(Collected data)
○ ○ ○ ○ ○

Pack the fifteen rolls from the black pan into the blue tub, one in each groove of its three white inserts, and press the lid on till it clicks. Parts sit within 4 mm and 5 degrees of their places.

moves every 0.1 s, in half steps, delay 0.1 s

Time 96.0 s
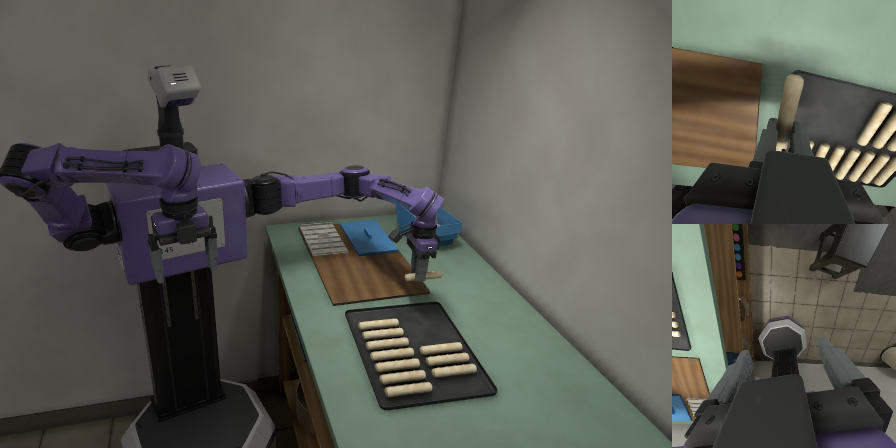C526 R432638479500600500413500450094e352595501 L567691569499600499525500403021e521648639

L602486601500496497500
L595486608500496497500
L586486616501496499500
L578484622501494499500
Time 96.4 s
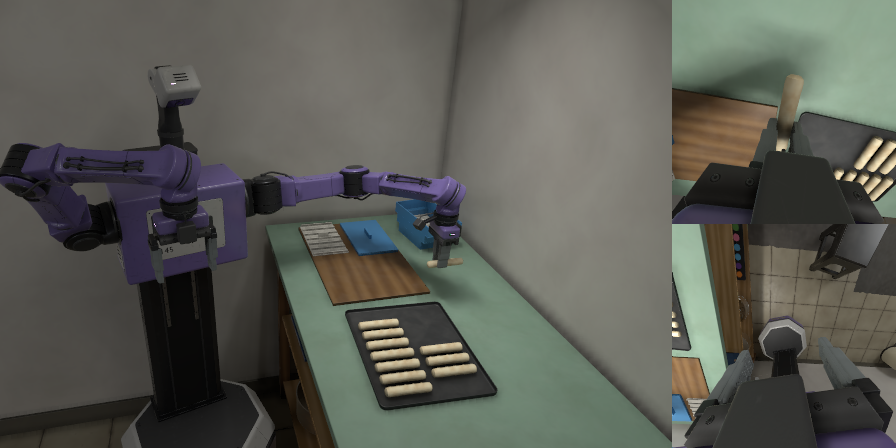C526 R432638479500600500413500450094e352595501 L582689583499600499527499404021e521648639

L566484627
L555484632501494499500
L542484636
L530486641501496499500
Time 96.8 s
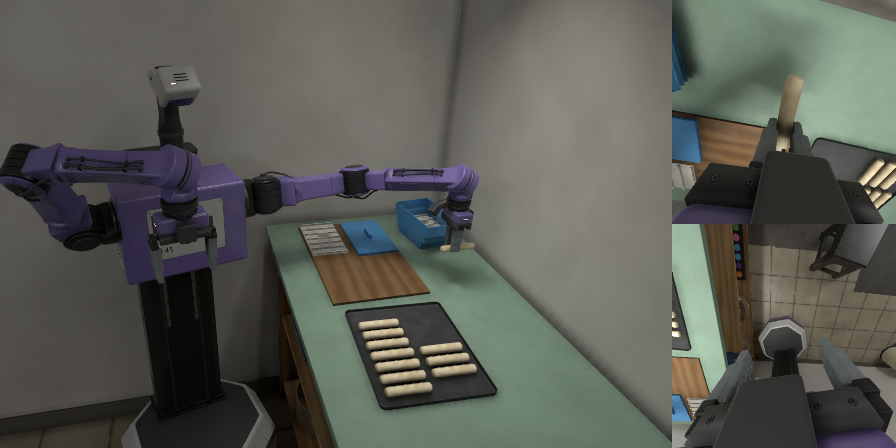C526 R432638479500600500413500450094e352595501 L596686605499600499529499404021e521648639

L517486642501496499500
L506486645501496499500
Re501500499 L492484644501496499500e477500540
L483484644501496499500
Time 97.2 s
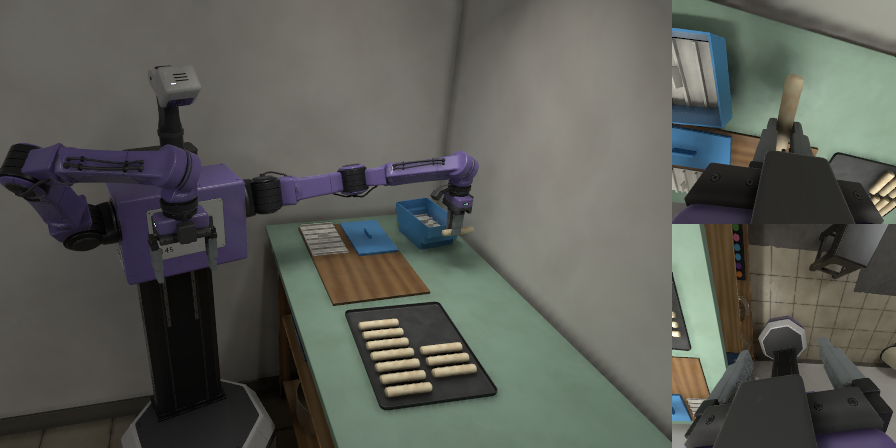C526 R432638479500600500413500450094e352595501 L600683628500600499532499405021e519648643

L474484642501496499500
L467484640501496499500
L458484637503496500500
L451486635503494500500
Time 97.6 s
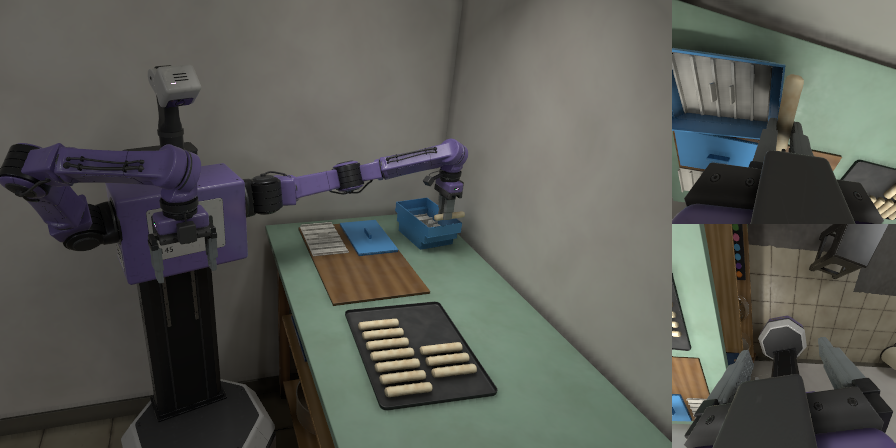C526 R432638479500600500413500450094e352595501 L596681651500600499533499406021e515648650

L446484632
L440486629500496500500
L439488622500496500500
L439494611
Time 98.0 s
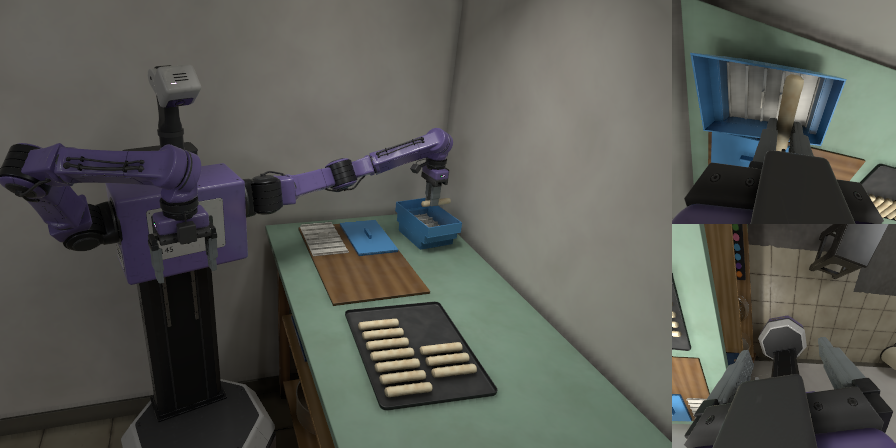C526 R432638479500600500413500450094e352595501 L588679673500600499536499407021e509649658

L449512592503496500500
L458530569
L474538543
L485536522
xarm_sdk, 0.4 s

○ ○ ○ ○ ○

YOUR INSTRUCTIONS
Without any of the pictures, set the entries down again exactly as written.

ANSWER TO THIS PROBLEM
Pack the fifteen rolls from the black pan into the blue tub, one in each groove of its three white inserts, and press the lid on till it clicks. Parts sit within 4 mm and 5 degrees of their places.

moves every 0.1 s, in half steps, delay 0.1 s

Time 96.0 s
C526 R432638479500600500413500450094e352595501 L567691569499600499525500403021e521648639

L602486601500496497500
L595486608500496497500
L586486616501496499500
L578484622501494499500
Time 96.4 s
C526 R432638479500600500413500450094e352595501 L582689583499600499527499404021e521648639

L566484627
L555484632501494499500
L542484636
L530486641501496499500
Time 96.8 s
C526 R432638479500600500413500450094e352595501 L596686605499600499529499404021e521648639

L517486642501496499500
L506486645501496499500
Re501500499 L492484644501496499500e477500540
L483484644501496499500
Time 97.2 s
C526 R432638479500600500413500450094e352595501 L600683628500600499532499405021e519648643

L474484642501496499500
L467484640501496499500
L458484637503496500500
L451486635503494500500
Time 97.6 s
C526 R432638479500600500413500450094e352595501 L596681651500600499533499406021e515648650

L446484632
L440486629500496500500
L439488622500496500500
L439494611
Time 98.0 s
C526 R432638479500600500413500450094e352595501 L588679673500600499536499407021e509649658

L449512592503496500500
L458530569
L474538543
L485536522
xarm_sdk, 0.4 s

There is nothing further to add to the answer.